Госпожа де Бартель собралась покинуть гостиную; Клотильда хотела последовать за ней. У Фабьена на мгновение возникли опасения, что его план не удастся; но баронесса остановила свою невестку.
— Подожди, подожди, моя дорогая, — сказала она, — я вот о чем подумала: дело в том, что к этому сообщению я хочу добавить кое-какие детали ее внешности, и потому тебе не следует находиться там; видишь ли, твое присутствие будет стеснять его, мой ангел. При тебе он не осмелится расспрашивать меня, ибо, поверь, в глубине души Морис, я в этом не сомневаюсь, признает свою ужасную вину перед тобой.
— Сударыня! — прошептала, краснея, Клотильда.
— Да посмотрите же, как она красива, — продолжала баронесса, — ее мужу просто нет оправдания. Когда Морис поправится, я дам тебе один совет, милое дитя: постарайся в свою очередь вывести его из себя.
— Каким образом, сударыня? — спросила Клотильда, поднимая на баронессу свои огромные синие глаза.
— Каким образом? Я сама тебя научу. Но вернемся к нашей даме: она приехала, я ее видела.
— Вы ее видели? — воскликнула Клотильда.
— Да нет же, моя дорогая девочка; это для Мориса она приехала, а вовсе не для тебя. "Вы ее видели?" — спросит господин де Монжиру. "Я только мельком ее заметила", — отвечу я. "Что это за женщина?" — спросит твой дядя. "Ну, женщина…" А в самом деле, господин де Рьёль, какая она? Чтобы я могла ответить.

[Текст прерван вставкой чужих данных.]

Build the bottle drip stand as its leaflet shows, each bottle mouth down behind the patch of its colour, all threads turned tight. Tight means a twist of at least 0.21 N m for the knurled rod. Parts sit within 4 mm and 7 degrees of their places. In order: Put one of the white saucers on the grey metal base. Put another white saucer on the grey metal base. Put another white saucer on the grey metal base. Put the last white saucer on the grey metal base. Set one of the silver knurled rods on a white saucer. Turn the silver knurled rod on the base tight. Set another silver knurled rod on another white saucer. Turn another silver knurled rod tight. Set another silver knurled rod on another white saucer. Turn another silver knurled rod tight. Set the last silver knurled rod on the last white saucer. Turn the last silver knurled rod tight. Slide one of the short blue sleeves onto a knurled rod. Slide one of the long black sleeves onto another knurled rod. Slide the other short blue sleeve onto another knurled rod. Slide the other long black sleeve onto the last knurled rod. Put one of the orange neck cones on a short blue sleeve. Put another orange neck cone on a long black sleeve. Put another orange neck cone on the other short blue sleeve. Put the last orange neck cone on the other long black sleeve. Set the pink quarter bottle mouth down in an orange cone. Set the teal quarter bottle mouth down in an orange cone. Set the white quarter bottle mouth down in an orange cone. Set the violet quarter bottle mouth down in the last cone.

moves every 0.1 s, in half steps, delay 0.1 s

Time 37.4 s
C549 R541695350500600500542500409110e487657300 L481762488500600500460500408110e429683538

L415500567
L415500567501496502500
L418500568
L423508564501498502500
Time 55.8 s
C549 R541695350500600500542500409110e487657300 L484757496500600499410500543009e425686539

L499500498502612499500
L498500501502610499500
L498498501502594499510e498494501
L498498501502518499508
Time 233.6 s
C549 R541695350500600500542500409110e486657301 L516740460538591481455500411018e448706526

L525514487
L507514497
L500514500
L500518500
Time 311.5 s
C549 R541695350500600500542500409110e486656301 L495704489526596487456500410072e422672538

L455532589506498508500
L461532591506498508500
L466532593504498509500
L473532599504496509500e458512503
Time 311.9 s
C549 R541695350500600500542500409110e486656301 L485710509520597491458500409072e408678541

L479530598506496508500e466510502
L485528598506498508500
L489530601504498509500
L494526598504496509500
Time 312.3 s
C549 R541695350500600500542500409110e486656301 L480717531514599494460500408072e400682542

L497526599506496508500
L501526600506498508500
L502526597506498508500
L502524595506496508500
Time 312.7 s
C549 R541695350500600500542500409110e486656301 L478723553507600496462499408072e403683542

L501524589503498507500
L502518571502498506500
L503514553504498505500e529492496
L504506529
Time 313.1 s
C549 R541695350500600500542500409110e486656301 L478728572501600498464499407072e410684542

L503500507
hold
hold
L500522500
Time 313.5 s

Клотильда не сделала ни единого движения, и все-таки было ясно, что разговор этот заставляет ее страдать, вызывая если не боль, то, по крайней мере, досаду. Фабьен, словно самый настоящий знаток в таких делах, внимательно следил за нарастанием ее страдания.
— Брюнетка или блондинка? — спросила г-жа де Бартель (как всегда, с присущей ей естественной легкостью, она скользила по поверхности, ни о чем не задумываясь, и потому не заметила напряженного выражения лица Клотильды).
— Брюнетка.
— Как можно любить брюнетку, когда у тебя перед глазами такая очаровательная блондинка? Ну хорошо, высокая или маленького роста?
— Среднего, но сложена отлично.
— А как одета?
— С безукоризненным вкусом.
— Просто?
— О, с величайшей простотой.
— Хорошо, я оставляю вас вдвоем. Клотильда, ты придешь предупредить меня, как только появится экипаж госпожи Дюкудре. Кстати, на чем она приедет?
— Вернее всего, в коляске: погода слишком хорошая, чтобы запираться в карете.
— Вот как! Да у нее, стало быть, не один экипаж, у этой принцессы!
— Да, сударыня, к тому же их элегантность всем известна.
— Ах, Боже мой, Боже мой! В какое время мы живем! — воскликнула г-жа де Бартель, покидая гостиную и оставляя Фабьена наедине с Клотильдой.